10 Ways to Keep Farm Fresh Fruits and Vegetables for the Winter Months
Garlic Bread (Photo by Glenn Koenig/Los Angeles Times via Getty Images)
Butters: Compound and Fruit
Compound butter and fruit butter don’t have much in common aside from the word butter and the fact that you can spread them on things. The former, compound butter, is actual butter combined with fresh herbs. The latter, fruit butter, does not actually contain butter. It’s fruit that’s cooked so long it takes on the consistency of room-temperature butter.
There’s pretty much nothing easier to make than compound butter, unless you want to start by making your own butter. I don’t. Take a stick of butter and chop up some fresh herbs. Melt the butter. Stir in the herbs. Put the mixture into a container until it hardens. That’s it. Some chefs like to get all fancy and roll still-soft butter into a tube shape using plastic wrap. Then you can cut little butter coins to give away at Christmas and make all the children sad. A better idea is probably to melt the butter coins over hot steak, fish, vegetables or pasta. Even better: make garlic bread.

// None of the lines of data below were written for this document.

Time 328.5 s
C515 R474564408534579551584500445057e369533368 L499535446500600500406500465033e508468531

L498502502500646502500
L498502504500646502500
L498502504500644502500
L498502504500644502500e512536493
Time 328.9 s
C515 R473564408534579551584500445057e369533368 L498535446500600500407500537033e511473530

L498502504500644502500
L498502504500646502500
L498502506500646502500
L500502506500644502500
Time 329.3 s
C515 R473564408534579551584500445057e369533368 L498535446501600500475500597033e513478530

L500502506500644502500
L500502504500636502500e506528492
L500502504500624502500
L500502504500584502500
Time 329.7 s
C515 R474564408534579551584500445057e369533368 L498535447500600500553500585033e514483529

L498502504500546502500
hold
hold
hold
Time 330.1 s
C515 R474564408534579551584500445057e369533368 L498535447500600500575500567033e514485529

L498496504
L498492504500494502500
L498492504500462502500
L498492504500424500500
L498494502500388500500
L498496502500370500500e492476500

Fruit butter is more involved to make, but it is much healthier than a big log o’ butter. To make apple butter, you reduce down apples, sugar, some spices and either lemon juice or apple cider vinegar, until it’s the consistency of icing. This can take up to 8 hours, but you can use a slow cooker, and leave it and forget it. For more details, see this apple butter recipe from the always-dependable Better Homes and Gardens. It includes instructions for canning, but you can ignore that if you just plan to freeze it.